Image via the Baltimore Symphony Orchestra’s Facebook page.
Image via the Baltimore Symphony Orchestra’s Facebook page.

Earlier this year, the Maryland Transit Administration installed a piano at the Charles Center Metro station with the invitation: “Play us a song. I’m the piano, man.” According to a Sun story from this month, few people have been willing to take that offer.

So the Baltimore Symphony Musicians, still locked out of the Joseph Meyerhoff Symphony Hall, will give the piano some use with a series of concerts, starting today at 4:15 p.m.

An ensemble of woodwinds players will accompany a piano player at today’s concert, followed by strings on July 31 and brass on Aug. 2. Those shows will also be at 4:15 p.m.
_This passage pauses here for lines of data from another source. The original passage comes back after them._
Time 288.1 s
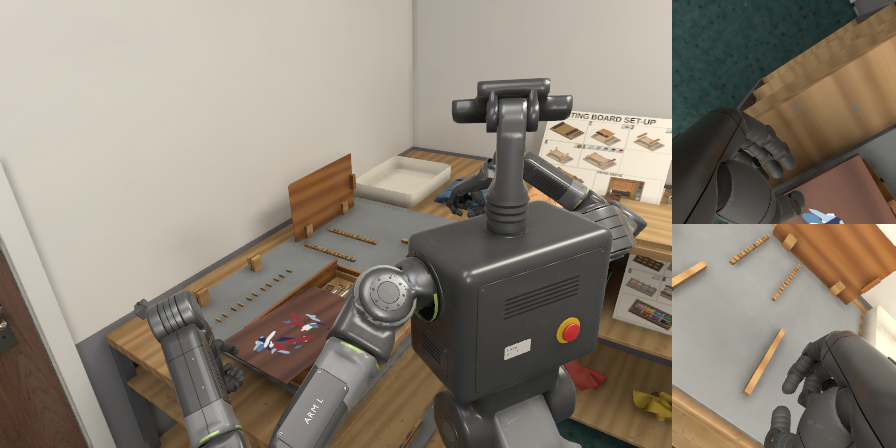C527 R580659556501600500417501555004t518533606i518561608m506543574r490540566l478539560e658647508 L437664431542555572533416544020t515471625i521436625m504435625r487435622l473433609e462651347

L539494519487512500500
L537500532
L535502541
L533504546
“Some of the best festivals in this country are held in the summer,” oboist Michael Lisicky said via email. “We’ll do ours this year in the Subway!”

Five pianos were supposed to be installed at stations as part of program called “Music in Transit,” but only the Charles Center one has been set up, according to an article last week from The Sun.
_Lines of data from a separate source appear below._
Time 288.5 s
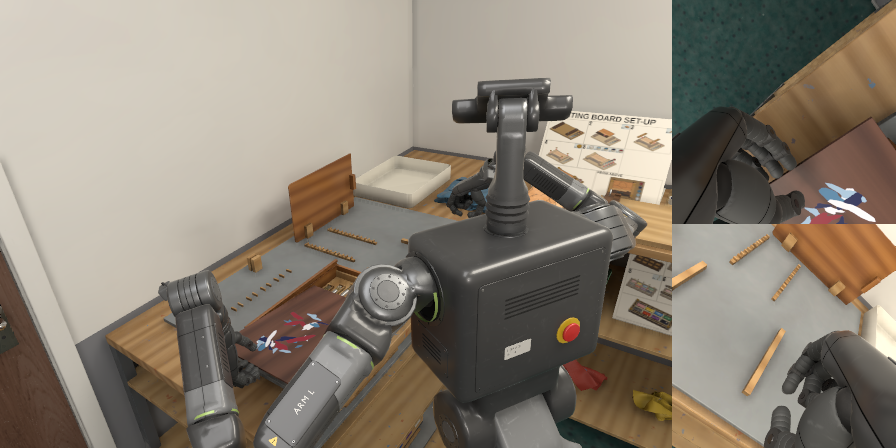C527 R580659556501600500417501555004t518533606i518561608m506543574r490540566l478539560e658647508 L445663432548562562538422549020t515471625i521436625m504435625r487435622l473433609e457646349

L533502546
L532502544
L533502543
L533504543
The musicians have been locked out by Baltimore Symphony Orchestra management since June, weeks after the summer concert schedule was abruptly cancelled. Both sides have been battling over whether the orchestra can continue as a year-round ensemble.

While the players have argued they’ve made sacrifices over the years and are only asking for a status-quo contract with cost-of-living increases, BSO president and CEO Peter Kjome has said the orchestra must cut its schedule in order to survive.

The labor strife caused the BSO to miss its usual performance schedule at Artscape.

Per Baltimore Symphony Musicians, some players have been able to land freelance work with symphonies in Chicago and Detroit to help make ends meet.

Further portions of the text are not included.